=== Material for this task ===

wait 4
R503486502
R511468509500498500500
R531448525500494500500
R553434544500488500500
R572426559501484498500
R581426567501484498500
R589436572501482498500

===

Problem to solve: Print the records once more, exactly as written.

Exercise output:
wait 4
R503486502
R511468509500498500500
R531448525500494500500
R553434544500488500500
R572426559501484498500
R581426567501484498500
R589436572501482498500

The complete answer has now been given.